Living in the Pittsburgh area, Christmas celebrations are a blend of many different ethnicities. During the days before Christmas there is a Peoples Gas Holiday Market in the downtown area, which is patterned after the Christkindlemarkt created in 1545 in Nuremberg, Germany, and the Christkindlmarket in Chicago, Illinois.

The city is also lucky enough to have a replica of the Vatican’s Crèche, which is built in St. Peter’s Square in Rome every year. It is a larger-than-life replica, and it is beautiful. The Herbal Husband and I visited several years ago. It has become a popular tradition for many families to visit this attraction every season. I wanted you to see the Crèche at night. I found a beautiful photo taken by Dr. Dennis Woytek, an assistant professor of Journalism and Multimedia Arts at Duquesne University. Dr. Woytek has a blog, The Woytek Blog, talking about his travels and this Crèche. If you are in the Pittsburgh area, the Crèche is a not-to-be-missed Christmas experience.

Vatican Creche

Vatican Creche
Be sure to visit the Pittsburgh Creche at night, when it is at its most beautiful. Photos Courtesy Dr. Dennis Woytek, The Woytek Blog.

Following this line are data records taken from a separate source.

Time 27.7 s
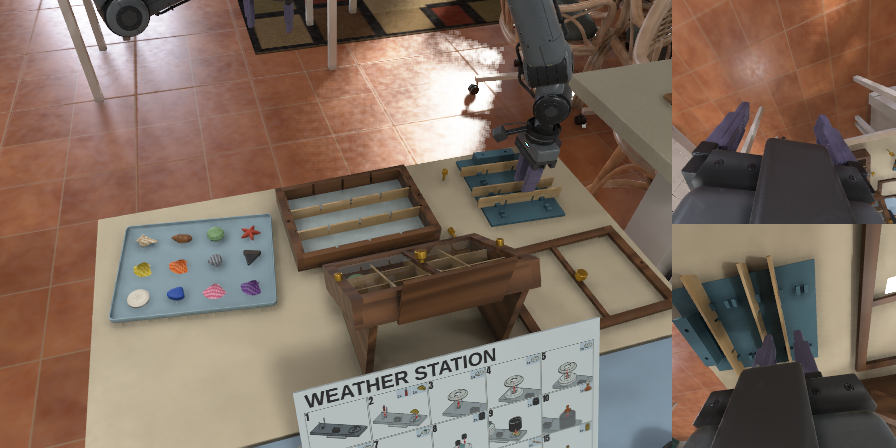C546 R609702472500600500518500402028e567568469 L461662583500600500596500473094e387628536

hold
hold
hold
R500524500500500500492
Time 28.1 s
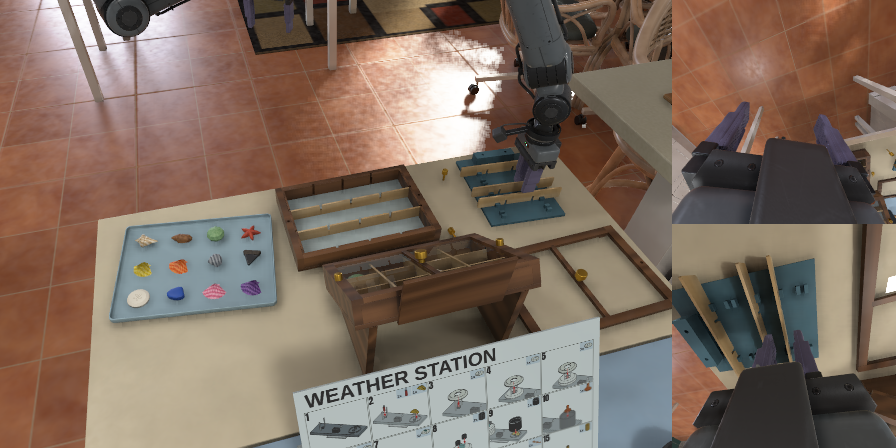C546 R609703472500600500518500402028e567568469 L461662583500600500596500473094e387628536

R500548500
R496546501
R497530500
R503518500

My Favorite Christmas Herb Books

This time of year, two of my favorite herbal authors are Adelma Grenier Simmons and Bertha Reppert. Simmons wrote a number of herbal books, but one of my favorites is A Merry Christmas Herbal, which was published in 1968. Simmons considered Christmas to be a season all by itself. In another one of her books, Herb Gardening in Five Seasons, at Caprilands (her famous herb farm) they celebrated Christmas from St. Nicholas Day, December 6, to Twelfth Night, January 6, extending the season.

Find Simmons’ books at

Herb Christmas Books
These are two of my favorite herb books by Adelma Grenier Simmons. Photo By Nancy Heraud.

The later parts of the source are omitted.